A butterfly on NVDD is the butterfly strategy applied to NVDD (etf). The strategy is structurally neutral / pin (limited-risk, limited-reward): A long call butterfly buys one lower-strike call, sells two ATM calls, and buys one higher-strike call, paying a small net debit for a defined-risk position that maxes out if the underlying pins the middle strike at expiration. With NVDD etf trading near $30.69, the strikes shown on this page are snapped to the nearest listed NVDD chain strike and the premiums come straight from the end-of-day bid/ask midpoint.
How are NVDD butterfly max profit and max loss calculated?
Max profit equals the wing width minus net debit times 100 (reached when the underlying pins the middle strike); max loss equals the net debit times 100. Two breakevens at lower-wing plus debit and upper-wing minus debit. For the NVDD butterfly priced from the end-of-day chain at a 30-day expiry (ATM IV 46.40%), the computed maximum profit is $124.92 per contract and the computed maximum loss is -$60.00 per contract. Live intraday quotes will differ as the chain moves through the trading session.
What is the breakeven for a NVDD butterfly?

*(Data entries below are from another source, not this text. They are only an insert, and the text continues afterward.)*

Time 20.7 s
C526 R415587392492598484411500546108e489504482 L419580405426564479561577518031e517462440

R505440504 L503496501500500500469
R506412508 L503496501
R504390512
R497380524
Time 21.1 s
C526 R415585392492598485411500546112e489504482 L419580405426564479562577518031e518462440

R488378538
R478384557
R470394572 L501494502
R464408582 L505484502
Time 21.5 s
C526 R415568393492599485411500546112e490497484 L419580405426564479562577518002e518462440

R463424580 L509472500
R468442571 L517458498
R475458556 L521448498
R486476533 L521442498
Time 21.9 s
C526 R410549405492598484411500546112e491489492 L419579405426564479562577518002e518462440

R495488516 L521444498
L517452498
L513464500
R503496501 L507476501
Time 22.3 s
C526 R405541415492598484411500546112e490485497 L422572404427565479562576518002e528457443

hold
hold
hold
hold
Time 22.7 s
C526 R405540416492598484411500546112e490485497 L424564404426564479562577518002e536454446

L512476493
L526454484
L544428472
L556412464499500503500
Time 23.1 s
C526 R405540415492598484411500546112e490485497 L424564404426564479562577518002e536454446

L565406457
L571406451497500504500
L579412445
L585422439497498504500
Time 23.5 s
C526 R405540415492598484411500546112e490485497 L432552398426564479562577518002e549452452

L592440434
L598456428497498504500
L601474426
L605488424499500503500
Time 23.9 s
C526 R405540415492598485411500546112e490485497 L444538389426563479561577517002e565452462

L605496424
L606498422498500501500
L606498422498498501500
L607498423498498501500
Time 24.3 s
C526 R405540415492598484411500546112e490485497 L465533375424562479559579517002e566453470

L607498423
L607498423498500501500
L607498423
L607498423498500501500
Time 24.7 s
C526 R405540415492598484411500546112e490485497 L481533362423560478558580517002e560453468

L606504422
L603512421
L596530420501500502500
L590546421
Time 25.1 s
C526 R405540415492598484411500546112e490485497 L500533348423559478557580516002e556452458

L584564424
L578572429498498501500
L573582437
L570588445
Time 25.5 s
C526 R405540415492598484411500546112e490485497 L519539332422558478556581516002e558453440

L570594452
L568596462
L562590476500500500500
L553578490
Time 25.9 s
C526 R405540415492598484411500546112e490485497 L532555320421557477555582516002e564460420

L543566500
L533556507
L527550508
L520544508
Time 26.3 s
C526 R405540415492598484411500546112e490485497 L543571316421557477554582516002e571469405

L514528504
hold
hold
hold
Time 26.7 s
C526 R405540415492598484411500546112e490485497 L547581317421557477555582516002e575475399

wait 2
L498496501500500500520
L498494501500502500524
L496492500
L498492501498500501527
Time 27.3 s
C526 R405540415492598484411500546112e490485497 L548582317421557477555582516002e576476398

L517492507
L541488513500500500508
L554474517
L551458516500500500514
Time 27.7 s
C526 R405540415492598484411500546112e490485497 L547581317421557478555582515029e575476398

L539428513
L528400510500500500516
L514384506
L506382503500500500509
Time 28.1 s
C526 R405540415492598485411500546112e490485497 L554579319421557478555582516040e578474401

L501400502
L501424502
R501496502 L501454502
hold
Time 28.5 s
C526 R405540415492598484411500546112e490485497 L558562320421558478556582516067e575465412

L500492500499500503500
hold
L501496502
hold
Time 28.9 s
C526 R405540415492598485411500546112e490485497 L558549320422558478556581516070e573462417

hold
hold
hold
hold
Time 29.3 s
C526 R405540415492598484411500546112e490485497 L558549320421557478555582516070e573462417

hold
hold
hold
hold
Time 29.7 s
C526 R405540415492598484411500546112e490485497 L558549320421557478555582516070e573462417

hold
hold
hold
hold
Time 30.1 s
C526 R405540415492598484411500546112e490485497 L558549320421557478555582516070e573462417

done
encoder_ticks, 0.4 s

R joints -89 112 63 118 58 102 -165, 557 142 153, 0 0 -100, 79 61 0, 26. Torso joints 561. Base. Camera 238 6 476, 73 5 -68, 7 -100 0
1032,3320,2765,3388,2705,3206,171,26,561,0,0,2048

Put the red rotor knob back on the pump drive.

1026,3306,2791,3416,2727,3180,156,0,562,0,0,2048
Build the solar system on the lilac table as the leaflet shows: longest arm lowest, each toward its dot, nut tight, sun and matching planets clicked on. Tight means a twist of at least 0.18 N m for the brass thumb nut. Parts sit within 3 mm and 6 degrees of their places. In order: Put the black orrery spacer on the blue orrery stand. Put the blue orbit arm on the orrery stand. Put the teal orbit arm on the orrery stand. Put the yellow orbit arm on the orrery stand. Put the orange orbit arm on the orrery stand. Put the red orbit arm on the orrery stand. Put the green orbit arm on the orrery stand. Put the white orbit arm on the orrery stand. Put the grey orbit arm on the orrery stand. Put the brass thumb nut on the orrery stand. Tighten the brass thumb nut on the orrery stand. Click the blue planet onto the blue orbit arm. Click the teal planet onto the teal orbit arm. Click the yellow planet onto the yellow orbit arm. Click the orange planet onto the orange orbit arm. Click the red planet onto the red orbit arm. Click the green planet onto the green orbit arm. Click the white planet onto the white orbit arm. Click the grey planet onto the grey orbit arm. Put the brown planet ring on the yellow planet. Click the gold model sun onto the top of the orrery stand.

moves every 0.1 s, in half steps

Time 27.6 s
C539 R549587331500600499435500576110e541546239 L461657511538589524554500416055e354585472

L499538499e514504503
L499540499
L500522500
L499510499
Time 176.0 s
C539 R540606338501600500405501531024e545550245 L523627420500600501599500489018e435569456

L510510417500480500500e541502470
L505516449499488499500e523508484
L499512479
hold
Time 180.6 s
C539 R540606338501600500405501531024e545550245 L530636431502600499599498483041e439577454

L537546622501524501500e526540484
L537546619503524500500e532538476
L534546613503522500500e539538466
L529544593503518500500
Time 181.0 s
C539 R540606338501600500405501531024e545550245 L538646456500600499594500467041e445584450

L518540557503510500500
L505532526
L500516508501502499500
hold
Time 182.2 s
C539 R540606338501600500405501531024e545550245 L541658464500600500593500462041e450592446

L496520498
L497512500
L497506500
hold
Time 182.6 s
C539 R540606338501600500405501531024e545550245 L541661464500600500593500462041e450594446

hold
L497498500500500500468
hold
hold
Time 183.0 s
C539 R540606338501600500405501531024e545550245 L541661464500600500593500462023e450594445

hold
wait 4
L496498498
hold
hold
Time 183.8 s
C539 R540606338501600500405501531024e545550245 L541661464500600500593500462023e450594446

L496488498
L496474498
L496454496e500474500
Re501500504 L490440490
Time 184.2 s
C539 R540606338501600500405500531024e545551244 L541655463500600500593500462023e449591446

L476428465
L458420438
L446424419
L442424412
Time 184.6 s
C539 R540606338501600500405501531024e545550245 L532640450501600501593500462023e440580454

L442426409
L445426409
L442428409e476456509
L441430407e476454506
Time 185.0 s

The breakeven for the NVDD butterfly priced on this page is roughly $29.60 at expiration, derived from end-of-day chain premiums. Breakeven is the underlying price at which the strategy's P&L crosses zero ignoring transaction costs and assignment risk. The current NVDD market-implied 1-standard-deviation expected move is approximately 13.30%; if the move sits well outside the breakeven distance, the structure's risk-reward becomes correspondingly tighter.
When should you consider a butterfly on NVDD?
Butterflies on NVDD are pinning bets - traders use them when they expect NVDD to settle near a specific level at expiration (often the prior close, a round number, or the max-pain strike) and want defined-risk exposure to that outcome.
How does current NVDD implied volatility affect this butterfly?
NVDD ATM IV is at 46.40% with IV rank near 6.54%, which is on the low end of its 1-year range. Premium-buying structures (long call, long put, debit spreads) are relatively cheap in this regime; premium-selling structures collect less credit per unit risk.